116th CONGRESS 2d Session |
To amend the Internal Revenue Code of 1986 to expand the treatment of moving expenses to employees and new appointees in the intelligence community who move pursuant to a change in assignment that requires relocation.
May 11, 2020
Mr. Burr (for himself and Mr. Warner) introduced the following bill; which was read twice and referred to the Committee on Finance
To amend the Internal Revenue Code of 1986 to expand the treatment of moving expenses to employees and new appointees in the intelligence community who move pursuant to a change in assignment that requires relocation.

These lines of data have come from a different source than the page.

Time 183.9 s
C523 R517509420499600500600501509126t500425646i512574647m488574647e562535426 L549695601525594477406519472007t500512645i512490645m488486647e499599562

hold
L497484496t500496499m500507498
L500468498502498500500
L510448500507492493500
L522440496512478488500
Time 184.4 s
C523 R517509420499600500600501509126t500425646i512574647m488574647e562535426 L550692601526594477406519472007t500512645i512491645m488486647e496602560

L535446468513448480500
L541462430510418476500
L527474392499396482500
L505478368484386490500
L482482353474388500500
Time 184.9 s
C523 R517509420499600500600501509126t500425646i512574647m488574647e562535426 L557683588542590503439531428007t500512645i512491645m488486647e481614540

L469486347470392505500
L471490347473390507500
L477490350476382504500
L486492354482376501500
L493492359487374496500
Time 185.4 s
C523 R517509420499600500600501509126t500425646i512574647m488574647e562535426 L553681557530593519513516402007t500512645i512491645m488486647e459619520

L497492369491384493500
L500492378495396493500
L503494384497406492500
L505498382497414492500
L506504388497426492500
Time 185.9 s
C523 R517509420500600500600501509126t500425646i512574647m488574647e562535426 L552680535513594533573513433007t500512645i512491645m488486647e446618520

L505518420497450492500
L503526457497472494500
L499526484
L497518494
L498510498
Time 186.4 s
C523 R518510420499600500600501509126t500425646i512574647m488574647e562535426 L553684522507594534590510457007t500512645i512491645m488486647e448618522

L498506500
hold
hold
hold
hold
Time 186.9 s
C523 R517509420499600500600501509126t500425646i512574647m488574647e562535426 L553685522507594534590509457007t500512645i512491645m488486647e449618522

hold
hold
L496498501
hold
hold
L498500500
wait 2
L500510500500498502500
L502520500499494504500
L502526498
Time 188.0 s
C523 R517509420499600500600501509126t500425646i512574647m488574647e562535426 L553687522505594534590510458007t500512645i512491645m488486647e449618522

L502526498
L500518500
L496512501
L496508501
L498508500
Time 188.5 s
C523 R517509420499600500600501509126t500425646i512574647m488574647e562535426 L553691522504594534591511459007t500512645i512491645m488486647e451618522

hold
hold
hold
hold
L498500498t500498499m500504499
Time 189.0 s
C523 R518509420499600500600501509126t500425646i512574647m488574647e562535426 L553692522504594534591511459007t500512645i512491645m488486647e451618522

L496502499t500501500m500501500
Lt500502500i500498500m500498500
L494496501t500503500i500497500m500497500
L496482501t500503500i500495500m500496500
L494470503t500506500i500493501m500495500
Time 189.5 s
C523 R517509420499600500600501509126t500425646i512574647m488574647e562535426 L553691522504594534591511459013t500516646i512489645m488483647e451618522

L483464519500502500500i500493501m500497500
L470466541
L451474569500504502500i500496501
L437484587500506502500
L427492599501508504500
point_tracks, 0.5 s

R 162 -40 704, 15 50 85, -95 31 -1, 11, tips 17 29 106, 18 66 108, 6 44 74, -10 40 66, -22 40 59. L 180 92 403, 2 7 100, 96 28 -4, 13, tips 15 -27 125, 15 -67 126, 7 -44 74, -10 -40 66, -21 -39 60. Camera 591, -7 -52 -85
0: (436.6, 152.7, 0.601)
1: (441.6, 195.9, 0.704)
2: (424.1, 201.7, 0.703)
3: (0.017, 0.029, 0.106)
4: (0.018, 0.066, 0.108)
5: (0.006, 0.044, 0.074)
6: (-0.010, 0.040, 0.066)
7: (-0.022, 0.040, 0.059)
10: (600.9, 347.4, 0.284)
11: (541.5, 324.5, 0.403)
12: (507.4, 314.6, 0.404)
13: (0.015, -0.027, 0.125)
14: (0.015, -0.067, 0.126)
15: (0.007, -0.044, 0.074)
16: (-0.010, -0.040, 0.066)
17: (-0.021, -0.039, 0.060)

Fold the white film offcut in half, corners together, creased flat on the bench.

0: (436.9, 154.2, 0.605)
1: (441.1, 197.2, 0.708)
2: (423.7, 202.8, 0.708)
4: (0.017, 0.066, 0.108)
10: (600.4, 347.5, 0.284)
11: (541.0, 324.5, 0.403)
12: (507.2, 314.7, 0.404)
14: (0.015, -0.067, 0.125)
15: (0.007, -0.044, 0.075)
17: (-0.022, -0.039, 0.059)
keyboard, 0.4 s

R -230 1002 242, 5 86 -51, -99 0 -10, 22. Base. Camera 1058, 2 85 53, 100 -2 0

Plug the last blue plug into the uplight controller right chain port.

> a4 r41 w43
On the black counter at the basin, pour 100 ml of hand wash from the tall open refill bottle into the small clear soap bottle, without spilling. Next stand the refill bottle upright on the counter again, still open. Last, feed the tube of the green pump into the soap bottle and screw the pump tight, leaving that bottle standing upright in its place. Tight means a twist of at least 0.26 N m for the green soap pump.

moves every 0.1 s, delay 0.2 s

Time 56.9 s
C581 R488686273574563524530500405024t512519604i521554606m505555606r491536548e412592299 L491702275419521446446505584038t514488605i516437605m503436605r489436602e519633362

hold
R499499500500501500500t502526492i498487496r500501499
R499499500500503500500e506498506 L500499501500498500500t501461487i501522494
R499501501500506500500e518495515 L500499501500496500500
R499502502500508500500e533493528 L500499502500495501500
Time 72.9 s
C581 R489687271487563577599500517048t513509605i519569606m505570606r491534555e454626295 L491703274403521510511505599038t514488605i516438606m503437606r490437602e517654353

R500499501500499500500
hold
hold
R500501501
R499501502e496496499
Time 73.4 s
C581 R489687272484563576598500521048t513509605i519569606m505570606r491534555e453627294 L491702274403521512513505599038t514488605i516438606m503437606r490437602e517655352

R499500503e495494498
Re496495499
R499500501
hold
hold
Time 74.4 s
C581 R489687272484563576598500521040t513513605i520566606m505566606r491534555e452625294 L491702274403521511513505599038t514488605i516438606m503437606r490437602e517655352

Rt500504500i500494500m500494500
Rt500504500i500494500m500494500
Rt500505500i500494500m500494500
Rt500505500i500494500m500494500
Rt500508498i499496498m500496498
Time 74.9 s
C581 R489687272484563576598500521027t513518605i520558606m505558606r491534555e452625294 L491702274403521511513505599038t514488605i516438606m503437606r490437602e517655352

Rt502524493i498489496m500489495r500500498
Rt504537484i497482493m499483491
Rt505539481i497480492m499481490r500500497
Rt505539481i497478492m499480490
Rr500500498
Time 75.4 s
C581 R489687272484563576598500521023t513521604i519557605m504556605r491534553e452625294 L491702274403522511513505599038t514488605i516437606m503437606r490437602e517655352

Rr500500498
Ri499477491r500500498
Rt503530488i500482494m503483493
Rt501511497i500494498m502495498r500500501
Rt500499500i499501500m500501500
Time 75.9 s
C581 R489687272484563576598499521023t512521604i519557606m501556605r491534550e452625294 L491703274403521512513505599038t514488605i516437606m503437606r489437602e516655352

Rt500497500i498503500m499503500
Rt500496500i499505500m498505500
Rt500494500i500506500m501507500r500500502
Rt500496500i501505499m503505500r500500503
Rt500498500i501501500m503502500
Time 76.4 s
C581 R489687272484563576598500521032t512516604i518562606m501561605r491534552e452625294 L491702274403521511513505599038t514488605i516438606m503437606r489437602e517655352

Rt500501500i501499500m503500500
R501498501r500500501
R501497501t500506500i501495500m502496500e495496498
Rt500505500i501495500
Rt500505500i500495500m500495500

Be it enacted by the Senate and House of Representatives of the United States of America in Congress assembled,
This Act may be cited as the “Intelligence Community Workforce Agility Protection Act of 2020”.
SEC. 2. Expansion of treatment of moving expenses.
(a) Purpose.—The purpose of this section is to facilitate the movement of members of the intelligence community to meet mission critical needs and to reduce unintended tax burdens imposed on public servants in relocating duty stations.
(b) Deduction.—Section 217(k) of the Internal Revenue Code of 1986 is amended by inserting “or an employee or new appointee of the intelligence community (as defined in section 3 of the National Security Act of 1947 (50 U.S.C. 3003)) (other than a member of the Armed Forces of the United States) who moves pursuant to a change in assignment that requires relocation” after “to whom subsection (g) applies”.
(c) Exclusion for qualified moving expense reimbursements.—Section 132(g)(2) of the Internal Revenue Code of 1986 is amended by inserting “or an employee or new appointee of the intelligence community (as defined in section 3 of the National Security Act of 1947 (50 U.S.C. 3003)) (other than a member of the Armed Forces of the United States) who moves pursuant to a change in assignment that requires relocation” after “change of station”.
(d) Effective date.—The amendments made by this section shall apply to taxable years beginning after December 31, 2017.